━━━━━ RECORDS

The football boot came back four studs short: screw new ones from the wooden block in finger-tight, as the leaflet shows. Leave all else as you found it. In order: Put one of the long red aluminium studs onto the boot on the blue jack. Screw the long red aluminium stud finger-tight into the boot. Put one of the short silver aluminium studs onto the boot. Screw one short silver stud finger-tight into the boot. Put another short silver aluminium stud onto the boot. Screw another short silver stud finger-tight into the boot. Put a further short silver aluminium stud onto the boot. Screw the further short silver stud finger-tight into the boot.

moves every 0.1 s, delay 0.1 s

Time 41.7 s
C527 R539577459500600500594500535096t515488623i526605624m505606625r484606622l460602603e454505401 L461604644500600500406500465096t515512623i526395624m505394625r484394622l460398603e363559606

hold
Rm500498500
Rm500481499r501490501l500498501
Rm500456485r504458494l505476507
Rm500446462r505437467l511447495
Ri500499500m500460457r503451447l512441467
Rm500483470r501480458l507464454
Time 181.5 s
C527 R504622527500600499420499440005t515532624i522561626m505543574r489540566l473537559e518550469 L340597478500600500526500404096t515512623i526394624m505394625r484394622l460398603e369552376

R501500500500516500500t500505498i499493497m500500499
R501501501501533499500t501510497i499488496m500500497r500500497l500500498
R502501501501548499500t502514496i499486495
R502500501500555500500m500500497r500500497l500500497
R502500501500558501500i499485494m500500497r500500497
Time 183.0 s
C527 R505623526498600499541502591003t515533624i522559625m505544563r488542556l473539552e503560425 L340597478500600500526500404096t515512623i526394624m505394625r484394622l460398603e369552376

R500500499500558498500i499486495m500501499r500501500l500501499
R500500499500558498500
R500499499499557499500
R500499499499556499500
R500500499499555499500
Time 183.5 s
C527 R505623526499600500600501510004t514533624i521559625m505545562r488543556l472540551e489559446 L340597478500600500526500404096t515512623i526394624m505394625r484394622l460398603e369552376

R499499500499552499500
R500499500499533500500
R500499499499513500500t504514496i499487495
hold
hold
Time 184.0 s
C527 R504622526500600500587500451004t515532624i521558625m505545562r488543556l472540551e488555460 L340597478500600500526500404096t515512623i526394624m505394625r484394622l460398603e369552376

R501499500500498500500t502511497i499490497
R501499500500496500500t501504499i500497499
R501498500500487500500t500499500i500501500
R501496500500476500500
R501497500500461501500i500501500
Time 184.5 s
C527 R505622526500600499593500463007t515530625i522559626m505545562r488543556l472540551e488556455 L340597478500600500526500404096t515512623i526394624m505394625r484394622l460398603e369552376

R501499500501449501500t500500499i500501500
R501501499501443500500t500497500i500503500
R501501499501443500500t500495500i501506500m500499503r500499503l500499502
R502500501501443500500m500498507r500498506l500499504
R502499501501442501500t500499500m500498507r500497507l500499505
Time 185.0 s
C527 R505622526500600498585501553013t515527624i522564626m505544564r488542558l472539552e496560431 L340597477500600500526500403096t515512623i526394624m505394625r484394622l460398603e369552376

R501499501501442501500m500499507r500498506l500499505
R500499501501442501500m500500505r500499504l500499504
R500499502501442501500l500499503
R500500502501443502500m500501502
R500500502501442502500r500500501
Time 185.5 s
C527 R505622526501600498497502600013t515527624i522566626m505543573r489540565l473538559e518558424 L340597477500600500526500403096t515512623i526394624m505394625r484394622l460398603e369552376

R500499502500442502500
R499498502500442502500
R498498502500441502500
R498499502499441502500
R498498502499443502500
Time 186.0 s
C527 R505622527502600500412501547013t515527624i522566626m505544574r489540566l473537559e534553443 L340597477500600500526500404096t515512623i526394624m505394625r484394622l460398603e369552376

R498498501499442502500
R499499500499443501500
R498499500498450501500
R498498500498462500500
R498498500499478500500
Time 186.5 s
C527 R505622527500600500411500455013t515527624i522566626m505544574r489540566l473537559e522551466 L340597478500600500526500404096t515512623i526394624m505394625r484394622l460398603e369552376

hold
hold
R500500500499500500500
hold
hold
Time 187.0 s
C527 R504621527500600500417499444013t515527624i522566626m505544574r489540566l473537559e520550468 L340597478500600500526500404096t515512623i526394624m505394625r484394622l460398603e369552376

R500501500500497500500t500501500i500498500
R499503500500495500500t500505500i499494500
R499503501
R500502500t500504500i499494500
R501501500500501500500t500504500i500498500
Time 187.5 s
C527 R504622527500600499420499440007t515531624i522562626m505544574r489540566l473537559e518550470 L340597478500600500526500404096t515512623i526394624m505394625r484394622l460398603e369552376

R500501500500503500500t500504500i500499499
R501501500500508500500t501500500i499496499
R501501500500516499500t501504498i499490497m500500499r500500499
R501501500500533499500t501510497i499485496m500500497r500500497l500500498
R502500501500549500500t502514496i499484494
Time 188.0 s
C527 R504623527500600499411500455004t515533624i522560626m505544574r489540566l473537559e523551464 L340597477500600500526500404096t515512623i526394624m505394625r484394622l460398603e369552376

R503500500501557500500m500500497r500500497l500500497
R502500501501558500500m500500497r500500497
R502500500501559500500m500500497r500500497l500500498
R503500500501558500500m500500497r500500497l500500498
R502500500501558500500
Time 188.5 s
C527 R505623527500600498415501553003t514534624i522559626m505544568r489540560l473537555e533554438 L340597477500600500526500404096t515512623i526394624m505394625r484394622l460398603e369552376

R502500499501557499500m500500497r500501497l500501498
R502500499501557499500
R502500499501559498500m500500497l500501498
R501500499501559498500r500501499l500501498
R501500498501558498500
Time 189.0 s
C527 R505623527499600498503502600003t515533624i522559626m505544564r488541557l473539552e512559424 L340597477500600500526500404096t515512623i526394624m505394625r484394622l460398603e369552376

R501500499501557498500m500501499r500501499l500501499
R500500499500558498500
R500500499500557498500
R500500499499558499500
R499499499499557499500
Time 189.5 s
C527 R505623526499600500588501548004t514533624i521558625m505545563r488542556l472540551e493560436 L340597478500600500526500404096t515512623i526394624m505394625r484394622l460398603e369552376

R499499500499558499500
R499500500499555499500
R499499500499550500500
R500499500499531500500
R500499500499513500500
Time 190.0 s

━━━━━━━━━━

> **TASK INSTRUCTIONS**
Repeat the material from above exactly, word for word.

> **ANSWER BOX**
The football boot came back four studs short: screw new ones from the wooden block in finger-tight, as the leaflet shows. Leave all else as you found it. In order: Put one of the long red aluminium studs onto the boot on the blue jack. Screw the long red aluminium stud finger-tight into the boot. Put one of the short silver aluminium studs onto the boot. Screw one short silver stud finger-tight into the boot. Put another short silver aluminium stud onto the boot. Screw another short silver stud finger-tight into the boot. Put a further short silver aluminium stud onto the boot. Screw the further short silver stud finger-tight into the boot.

moves every 0.1 s, delay 0.1 s

Time 41.7 s
C527 R539577459500600500594500535096t515488623i526605624m505606625r484606622l460602603e454505401 L461604644500600500406500465096t515512623i526395624m505394625r484394622l460398603e363559606

hold
Rm500498500
Rm500481499r501490501l500498501
Rm500456485r504458494l505476507
Rm500446462r505437467l511447495
Ri500499500m500460457r503451447l512441467
Rm500483470r501480458l507464454
Time 181.5 s
C527 R504622527500600499420499440005t515532624i522561626m505543574r489540566l473537559e518550469 L340597478500600500526500404096t515512623i526394624m505394625r484394622l460398603e369552376

R501500500500516500500t500505498i499493497m500500499
R501501501501533499500t501510497i499488496m500500497r500500497l500500498
R502501501501548499500t502514496i499486495
R502500501500555500500m500500497r500500497l500500497
R502500501500558501500i499485494m500500497r500500497
Time 183.0 s
C527 R505623526498600499541502591003t515533624i522559625m505544563r488542556l473539552e503560425 L340597478500600500526500404096t515512623i526394624m505394625r484394622l460398603e369552376

R500500499500558498500i499486495m500501499r500501500l500501499
R500500499500558498500
R500499499499557499500
R500499499499556499500
R500500499499555499500
Time 183.5 s
C527 R505623526499600500600501510004t514533624i521559625m505545562r488543556l472540551e489559446 L340597478500600500526500404096t515512623i526394624m505394625r484394622l460398603e369552376

R499499500499552499500
R500499500499533500500
R500499499499513500500t504514496i499487495
hold
hold
Time 184.0 s
C527 R504622526500600500587500451004t515532624i521558625m505545562r488543556l472540551e488555460 L340597478500600500526500404096t515512623i526394624m505394625r484394622l460398603e369552376

R501499500500498500500t502511497i499490497
R501499500500496500500t501504499i500497499
R501498500500487500500t500499500i500501500
R501496500500476500500
R501497500500461501500i500501500
Time 184.5 s
C527 R505622526500600499593500463007t515530625i522559626m505545562r488543556l472540551e488556455 L340597478500600500526500404096t515512623i526394624m505394625r484394622l460398603e369552376

R501499500501449501500t500500499i500501500
R501501499501443500500t500497500i500503500
R501501499501443500500t500495500i501506500m500499503r500499503l500499502
R502500501501443500500m500498507r500498506l500499504
R502499501501442501500t500499500m500498507r500497507l500499505
Time 185.0 s
C527 R505622526500600498585501553013t515527624i522564626m505544564r488542558l472539552e496560431 L340597477500600500526500403096t515512623i526394624m505394625r484394622l460398603e369552376

R501499501501442501500m500499507r500498506l500499505
R500499501501442501500m500500505r500499504l500499504
R500499502501442501500l500499503
R500500502501443502500m500501502
R500500502501442502500r500500501
Time 185.5 s
C527 R505622526501600498497502600013t515527624i522566626m505543573r489540565l473538559e518558424 L340597477500600500526500403096t515512623i526394624m505394625r484394622l460398603e369552376

R500499502500442502500
R499498502500442502500
R498498502500441502500
R498499502499441502500
R498498502499443502500
Time 186.0 s
C527 R505622527502600500412501547013t515527624i522566626m505544574r489540566l473537559e534553443 L340597477500600500526500404096t515512623i526394624m505394625r484394622l460398603e369552376

R498498501499442502500
R499499500499443501500
R498499500498450501500
R498498500498462500500
R498498500499478500500
Time 186.5 s
C527 R505622527500600500411500455013t515527624i522566626m505544574r489540566l473537559e522551466 L340597478500600500526500404096t515512623i526394624m505394625r484394622l460398603e369552376

hold
hold
R500500500499500500500
hold
hold
Time 187.0 s
C527 R504621527500600500417499444013t515527624i522566626m505544574r489540566l473537559e520550468 L340597478500600500526500404096t515512623i526394624m505394625r484394622l460398603e369552376

R500501500500497500500t500501500i500498500
R499503500500495500500t500505500i499494500
R499503501
R500502500t500504500i499494500
R501501500500501500500t500504500i500498500
Time 187.5 s
C527 R504622527500600499420499440007t515531624i522562626m505544574r489540566l473537559e518550470 L340597478500600500526500404096t515512623i526394624m505394625r484394622l460398603e369552376

R500501500500503500500t500504500i500499499
R501501500500508500500t501500500i499496499
R501501500500516499500t501504498i499490497m500500499r500500499
R501501500500533499500t501510497i499485496m500500497r500500497l500500498
R502500501500549500500t502514496i499484494
Time 188.0 s
C527 R504623527500600499411500455004t515533624i522560626m505544574r489540566l473537559e523551464 L340597477500600500526500404096t515512623i526394624m505394625r484394622l460398603e369552376

R503500500501557500500m500500497r500500497l500500497
R502500501501558500500m500500497r500500497
R502500500501559500500m500500497r500500497l500500498
R503500500501558500500m500500497r500500497l500500498
R502500500501558500500
Time 188.5 s
C527 R505623527500600498415501553003t514534624i522559626m505544568r489540560l473537555e533554438 L340597477500600500526500404096t515512623i526394624m505394625r484394622l460398603e369552376

R502500499501557499500m500500497r500501497l500501498
R502500499501557499500
R502500499501559498500m500500497l500501498
R501500499501559498500r500501499l500501498
R501500498501558498500
Time 189.0 s
C527 R505623527499600498503502600003t515533624i522559626m505544564r488541557l473539552e512559424 L340597477500600500526500404096t515512623i526394624m505394625r484394622l460398603e369552376

R501500499501557498500m500501499r500501499l500501499
R500500499500558498500
R500500499500557498500
R500500499499558499500
R499499499499557499500
Time 189.5 s
C527 R505623526499600500588501548004t514533624i521558625m505545563r488542556l472540551e493560436 L340597478500600500526500404096t515512623i526394624m505394625r484394622l460398603e369552376

R499499500499558499500
R499500500499555499500
R499499500499550500500
R500499500499531500500
R500499500499513500500
Time 190.0 s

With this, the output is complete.